In silico serotyping of N. meningitidis was performed using meningotype. The 7-gene MLST typing and CC designation were performed using BLASTn based on allelic sequences and profiles hosted in PubMLST16. FastANI50 was employed to calculate the pairwise ANI of representative genomes, which were then grouped into single-linkage clusters with a threshold of 95%. The intra-species ANIs were calculated as ANIs between pairs of genomes within the same species. To estimate the inter-species ANI between neighboring species, we first calculated the average ANI value between each pair of species. Strains from two species that shared the greatest average ANI were then compared pairwisely using FastANI and the results were visualized as violin plots using ggplot2 package51.

Phylogenetic analysis

The maximum likelihood trees of the predominant HC760 groups were generated by the EToKi phylo module17, had the recombinant regions removed using RecHMM52, and visualized using GrapeTree13. The supertree was estimated using the cgMLSA package19. Briefly, cgMLSA built a gene tree for each core gene in the dcgMLST scheme. The gene trees were summarized together into a guide tree using ASTRID53 and the posterior distribution of quartets was estimated using ASTRAL-III54. The guide tree was then split into many smaller disjoint subsets, each had its supertree estimated using ASTRAL-III. Finally, the supertree was built by concatenating all disjoint trees together and the branch lengths were estimated using ERaBLE55.

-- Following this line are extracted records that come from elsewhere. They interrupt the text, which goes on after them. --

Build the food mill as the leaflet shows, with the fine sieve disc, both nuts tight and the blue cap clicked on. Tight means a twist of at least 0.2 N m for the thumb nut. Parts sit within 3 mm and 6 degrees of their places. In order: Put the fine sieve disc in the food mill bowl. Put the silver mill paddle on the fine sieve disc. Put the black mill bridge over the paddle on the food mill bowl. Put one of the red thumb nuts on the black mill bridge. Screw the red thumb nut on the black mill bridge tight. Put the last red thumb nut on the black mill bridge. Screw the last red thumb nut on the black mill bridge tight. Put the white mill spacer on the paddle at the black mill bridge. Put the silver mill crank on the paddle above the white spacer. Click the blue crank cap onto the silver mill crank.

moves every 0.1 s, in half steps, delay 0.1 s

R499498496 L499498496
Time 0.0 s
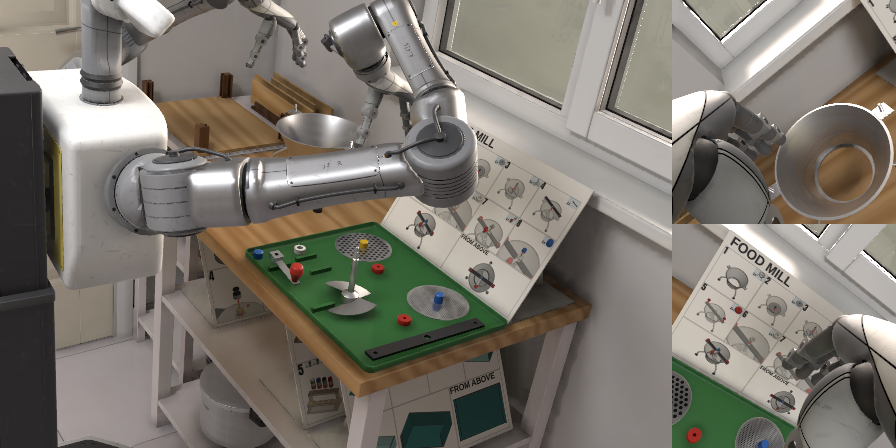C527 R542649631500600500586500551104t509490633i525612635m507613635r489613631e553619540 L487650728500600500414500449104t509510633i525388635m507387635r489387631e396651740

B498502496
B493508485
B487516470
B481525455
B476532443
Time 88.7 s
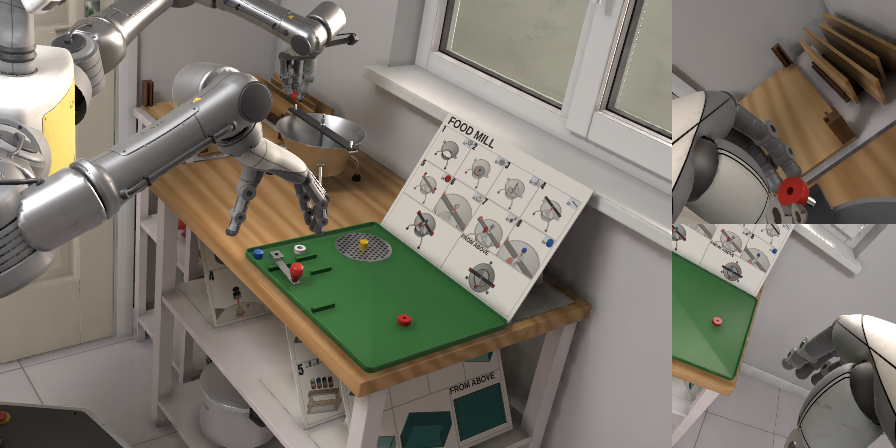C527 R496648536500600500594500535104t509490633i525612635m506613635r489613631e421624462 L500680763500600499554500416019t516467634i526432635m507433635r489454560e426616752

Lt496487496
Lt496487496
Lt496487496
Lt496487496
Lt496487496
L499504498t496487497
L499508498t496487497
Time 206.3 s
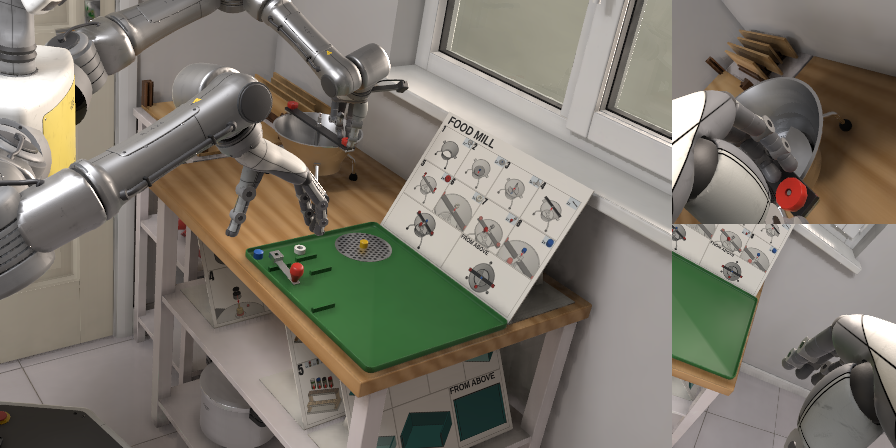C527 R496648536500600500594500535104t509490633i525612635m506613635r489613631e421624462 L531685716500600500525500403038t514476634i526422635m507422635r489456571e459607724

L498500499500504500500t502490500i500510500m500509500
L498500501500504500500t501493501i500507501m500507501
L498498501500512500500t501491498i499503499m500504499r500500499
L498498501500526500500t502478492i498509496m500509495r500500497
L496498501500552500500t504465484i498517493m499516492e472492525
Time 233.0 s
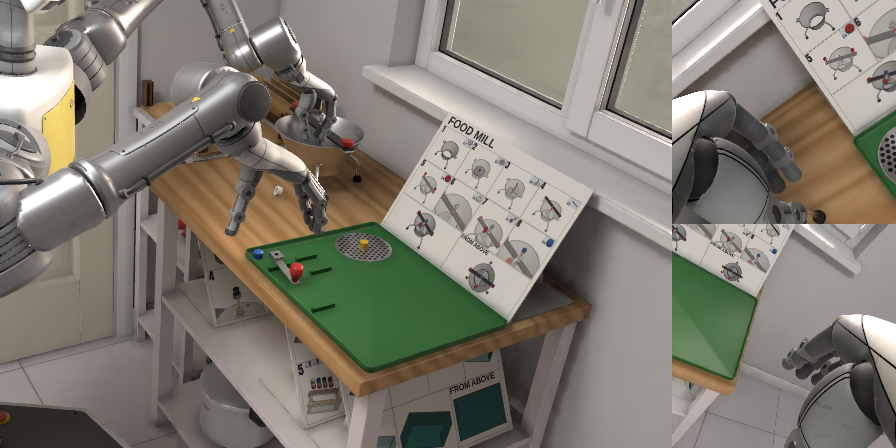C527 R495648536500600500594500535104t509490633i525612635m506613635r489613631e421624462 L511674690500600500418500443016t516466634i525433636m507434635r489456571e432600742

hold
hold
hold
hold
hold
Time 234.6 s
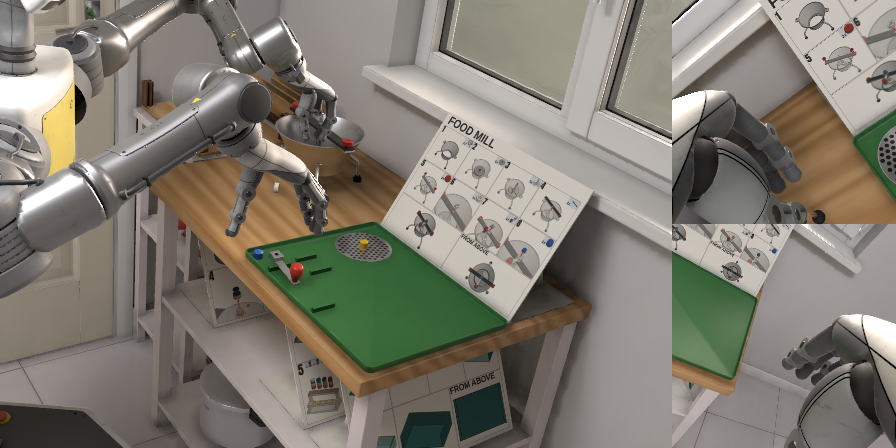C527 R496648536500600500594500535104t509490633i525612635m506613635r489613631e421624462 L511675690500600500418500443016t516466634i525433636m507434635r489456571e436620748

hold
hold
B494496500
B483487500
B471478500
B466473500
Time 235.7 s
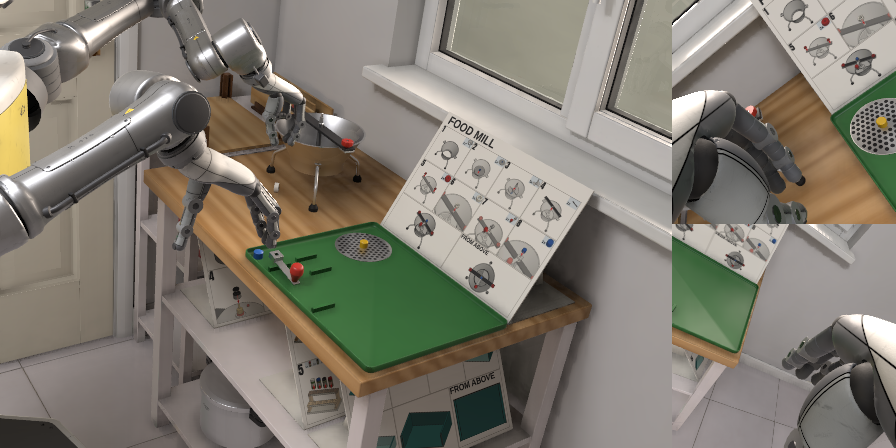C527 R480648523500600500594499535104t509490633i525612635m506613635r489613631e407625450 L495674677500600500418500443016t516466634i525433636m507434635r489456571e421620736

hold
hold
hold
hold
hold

Bayesian inference of the epidemic HC lineages

The temporal origins of HC760_3, HC760_86, and HC760_4 lineages were estimated based on their maximum-likelihood trees using BactDating56. From the dataset, 499, 204, and 3975 genomes with clear collection times were selected for time origin analysis in each population, respectively. The phylodynamic inference of effective population size for time-scaled phylogenies was generated by skygrowth57. The geographic transmissions were estimated using TreeTime58. The temporal and spatial scale phylogenetic trees of the genomes were visualized using iTOL59.

Reporting summary

Further information on research design is available in the Nature Portfolio Reporting Summary linked to this article.